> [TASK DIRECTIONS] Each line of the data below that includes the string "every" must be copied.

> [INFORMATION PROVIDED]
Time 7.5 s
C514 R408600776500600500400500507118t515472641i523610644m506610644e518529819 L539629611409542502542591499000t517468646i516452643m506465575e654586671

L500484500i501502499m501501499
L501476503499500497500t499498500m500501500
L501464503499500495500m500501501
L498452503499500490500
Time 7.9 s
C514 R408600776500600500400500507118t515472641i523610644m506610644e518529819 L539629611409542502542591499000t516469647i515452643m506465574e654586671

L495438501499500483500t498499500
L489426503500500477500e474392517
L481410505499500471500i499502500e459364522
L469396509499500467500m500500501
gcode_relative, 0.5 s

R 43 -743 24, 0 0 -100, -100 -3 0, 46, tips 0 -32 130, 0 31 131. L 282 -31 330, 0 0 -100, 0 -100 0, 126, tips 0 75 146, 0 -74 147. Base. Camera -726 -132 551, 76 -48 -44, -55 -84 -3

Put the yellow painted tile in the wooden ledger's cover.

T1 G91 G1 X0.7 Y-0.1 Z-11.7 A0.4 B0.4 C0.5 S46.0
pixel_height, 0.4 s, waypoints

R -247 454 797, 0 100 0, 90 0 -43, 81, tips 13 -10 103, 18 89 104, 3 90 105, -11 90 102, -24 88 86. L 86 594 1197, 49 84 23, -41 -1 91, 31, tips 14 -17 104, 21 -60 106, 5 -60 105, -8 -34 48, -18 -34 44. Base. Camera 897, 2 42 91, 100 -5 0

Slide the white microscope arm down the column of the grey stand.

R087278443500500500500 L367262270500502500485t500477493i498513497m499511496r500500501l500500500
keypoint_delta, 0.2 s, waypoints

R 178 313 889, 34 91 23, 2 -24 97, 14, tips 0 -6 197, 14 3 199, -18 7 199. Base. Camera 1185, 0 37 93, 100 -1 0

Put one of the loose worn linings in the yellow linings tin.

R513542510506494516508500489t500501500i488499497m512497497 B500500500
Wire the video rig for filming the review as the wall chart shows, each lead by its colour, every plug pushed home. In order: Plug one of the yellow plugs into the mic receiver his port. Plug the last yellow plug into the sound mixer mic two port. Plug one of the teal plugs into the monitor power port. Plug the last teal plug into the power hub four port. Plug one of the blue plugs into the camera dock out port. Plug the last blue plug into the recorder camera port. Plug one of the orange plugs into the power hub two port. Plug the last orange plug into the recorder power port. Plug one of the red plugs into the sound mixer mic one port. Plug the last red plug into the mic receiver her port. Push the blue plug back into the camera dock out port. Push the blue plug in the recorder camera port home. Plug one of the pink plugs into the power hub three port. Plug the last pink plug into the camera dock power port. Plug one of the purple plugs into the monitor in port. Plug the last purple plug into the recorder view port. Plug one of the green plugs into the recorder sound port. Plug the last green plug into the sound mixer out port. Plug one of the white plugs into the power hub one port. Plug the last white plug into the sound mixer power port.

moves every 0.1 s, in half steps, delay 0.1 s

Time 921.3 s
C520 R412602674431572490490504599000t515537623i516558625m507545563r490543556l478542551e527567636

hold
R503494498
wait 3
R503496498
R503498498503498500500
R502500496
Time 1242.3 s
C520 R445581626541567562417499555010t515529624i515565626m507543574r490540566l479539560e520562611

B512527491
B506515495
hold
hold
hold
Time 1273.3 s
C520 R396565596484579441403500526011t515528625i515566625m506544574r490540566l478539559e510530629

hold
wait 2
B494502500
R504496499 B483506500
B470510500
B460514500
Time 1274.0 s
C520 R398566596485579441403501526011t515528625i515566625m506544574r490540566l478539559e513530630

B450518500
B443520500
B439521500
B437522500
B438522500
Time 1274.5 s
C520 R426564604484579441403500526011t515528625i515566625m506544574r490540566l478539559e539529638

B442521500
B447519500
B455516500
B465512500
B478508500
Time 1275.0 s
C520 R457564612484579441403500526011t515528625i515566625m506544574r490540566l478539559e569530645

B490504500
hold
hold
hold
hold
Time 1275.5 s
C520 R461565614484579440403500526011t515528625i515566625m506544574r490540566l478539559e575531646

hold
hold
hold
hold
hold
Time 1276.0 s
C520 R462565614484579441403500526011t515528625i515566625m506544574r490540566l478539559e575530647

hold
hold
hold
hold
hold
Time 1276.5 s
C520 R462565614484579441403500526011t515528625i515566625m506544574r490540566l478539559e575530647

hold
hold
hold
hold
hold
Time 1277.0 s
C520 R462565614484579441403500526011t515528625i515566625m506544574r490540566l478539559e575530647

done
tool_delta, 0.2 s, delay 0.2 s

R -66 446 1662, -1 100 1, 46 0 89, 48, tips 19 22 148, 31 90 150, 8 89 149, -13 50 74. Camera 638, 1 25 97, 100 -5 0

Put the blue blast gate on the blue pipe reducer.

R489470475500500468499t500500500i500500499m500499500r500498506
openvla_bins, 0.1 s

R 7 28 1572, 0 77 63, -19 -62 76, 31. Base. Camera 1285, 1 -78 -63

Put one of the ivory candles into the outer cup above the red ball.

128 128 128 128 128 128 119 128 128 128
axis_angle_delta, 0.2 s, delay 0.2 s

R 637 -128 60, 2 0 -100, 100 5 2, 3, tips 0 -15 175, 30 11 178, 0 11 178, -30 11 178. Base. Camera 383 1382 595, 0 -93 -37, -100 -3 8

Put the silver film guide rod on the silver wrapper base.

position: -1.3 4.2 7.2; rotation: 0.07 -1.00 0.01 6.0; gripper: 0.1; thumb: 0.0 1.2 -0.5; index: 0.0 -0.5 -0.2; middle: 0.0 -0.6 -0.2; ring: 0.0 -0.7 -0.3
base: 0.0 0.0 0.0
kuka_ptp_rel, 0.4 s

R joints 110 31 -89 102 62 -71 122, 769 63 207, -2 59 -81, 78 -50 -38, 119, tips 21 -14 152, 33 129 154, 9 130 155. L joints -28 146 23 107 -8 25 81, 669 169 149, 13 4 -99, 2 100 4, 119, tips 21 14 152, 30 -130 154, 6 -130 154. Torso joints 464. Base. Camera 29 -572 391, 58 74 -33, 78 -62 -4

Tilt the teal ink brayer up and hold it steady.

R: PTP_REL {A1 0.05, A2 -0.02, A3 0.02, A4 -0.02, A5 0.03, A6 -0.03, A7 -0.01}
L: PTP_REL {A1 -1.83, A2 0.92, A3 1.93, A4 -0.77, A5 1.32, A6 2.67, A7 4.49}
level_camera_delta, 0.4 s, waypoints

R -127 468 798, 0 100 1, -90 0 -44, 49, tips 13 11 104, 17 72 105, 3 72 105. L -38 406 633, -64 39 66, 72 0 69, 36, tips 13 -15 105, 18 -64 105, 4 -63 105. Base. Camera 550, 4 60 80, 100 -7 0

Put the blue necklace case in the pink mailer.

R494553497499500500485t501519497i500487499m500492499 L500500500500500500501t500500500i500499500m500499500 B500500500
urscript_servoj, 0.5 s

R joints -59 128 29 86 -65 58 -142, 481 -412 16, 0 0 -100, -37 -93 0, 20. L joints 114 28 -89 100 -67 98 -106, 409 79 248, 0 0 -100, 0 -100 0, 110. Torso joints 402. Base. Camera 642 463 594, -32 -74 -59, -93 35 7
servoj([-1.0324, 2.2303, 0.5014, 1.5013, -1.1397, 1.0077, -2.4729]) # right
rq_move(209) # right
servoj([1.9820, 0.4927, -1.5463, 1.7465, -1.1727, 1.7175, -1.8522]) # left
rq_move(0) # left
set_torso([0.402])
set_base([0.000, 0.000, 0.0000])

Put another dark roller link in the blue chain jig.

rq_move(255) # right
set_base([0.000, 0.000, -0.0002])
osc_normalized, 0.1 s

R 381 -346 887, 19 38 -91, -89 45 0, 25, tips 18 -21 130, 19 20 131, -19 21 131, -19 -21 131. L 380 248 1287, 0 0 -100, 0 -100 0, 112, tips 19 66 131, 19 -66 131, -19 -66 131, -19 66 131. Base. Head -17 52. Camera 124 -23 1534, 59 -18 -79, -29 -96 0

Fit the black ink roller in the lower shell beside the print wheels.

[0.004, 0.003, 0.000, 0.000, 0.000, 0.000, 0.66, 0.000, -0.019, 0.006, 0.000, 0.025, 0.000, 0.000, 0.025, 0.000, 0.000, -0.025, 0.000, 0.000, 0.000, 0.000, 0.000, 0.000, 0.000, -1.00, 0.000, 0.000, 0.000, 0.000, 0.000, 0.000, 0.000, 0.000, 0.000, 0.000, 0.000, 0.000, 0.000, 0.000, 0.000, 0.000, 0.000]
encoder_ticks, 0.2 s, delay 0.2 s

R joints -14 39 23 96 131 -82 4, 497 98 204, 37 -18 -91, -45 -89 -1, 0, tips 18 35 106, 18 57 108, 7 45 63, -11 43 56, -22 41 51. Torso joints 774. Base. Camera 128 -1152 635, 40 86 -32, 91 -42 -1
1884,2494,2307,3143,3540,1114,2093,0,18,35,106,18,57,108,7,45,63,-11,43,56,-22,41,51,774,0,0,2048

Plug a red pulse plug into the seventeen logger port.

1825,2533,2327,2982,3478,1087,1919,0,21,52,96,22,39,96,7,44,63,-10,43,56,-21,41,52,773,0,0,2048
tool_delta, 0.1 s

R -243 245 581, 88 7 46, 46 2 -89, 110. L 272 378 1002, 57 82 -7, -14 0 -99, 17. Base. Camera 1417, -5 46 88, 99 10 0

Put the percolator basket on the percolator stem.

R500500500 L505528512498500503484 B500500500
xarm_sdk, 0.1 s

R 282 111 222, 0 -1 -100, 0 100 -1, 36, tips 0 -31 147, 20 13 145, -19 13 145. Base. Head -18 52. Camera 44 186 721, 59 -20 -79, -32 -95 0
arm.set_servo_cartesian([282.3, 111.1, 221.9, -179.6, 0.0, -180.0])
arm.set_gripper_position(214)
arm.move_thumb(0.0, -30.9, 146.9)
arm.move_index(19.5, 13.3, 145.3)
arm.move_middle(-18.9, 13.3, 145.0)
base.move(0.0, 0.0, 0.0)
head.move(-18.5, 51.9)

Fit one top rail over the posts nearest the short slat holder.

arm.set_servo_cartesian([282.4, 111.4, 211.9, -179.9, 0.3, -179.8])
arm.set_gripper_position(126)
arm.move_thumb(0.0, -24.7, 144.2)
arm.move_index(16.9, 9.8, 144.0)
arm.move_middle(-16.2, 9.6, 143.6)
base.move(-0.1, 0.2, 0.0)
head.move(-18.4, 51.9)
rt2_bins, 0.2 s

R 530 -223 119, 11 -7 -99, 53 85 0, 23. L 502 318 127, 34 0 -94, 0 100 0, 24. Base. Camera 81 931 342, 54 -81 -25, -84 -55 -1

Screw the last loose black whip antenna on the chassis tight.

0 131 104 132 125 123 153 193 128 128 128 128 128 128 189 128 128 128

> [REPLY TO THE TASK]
Wire the video rig for filming the review as the wall chart shows, each lead by its colour, every plug pushed home. In order: Plug one of the yellow plugs into the mic receiver his port. Plug the last yellow plug into the sound mixer mic two port. Plug one of the teal plugs into the monitor power port. Plug the last teal plug into the power hub four port. Plug one of the blue plugs into the camera dock out port. Plug the last blue plug into the recorder camera port. Plug one of the orange plugs into the power hub two port. Plug the last orange plug into the recorder power port. Plug one of the red plugs into the sound mixer mic one port. Plug the last red plug into the mic receiver her port. Push the blue plug back into the camera dock out port. Push the blue plug in the recorder camera port home. Plug one of the pink plugs into the power hub three port. Plug the last pink plug into the camera dock power port. Plug one of the purple plugs into the monitor in port. Plug the last purple plug into the recorder view port. Plug one of the green plugs into the recorder sound port. Plug the last green plug into the sound mixer out port. Plug one of the white plugs into the power hub one port. Plug the last white plug into the sound mixer power port.
moves every 0.1 s, in half steps, delay 0.1 s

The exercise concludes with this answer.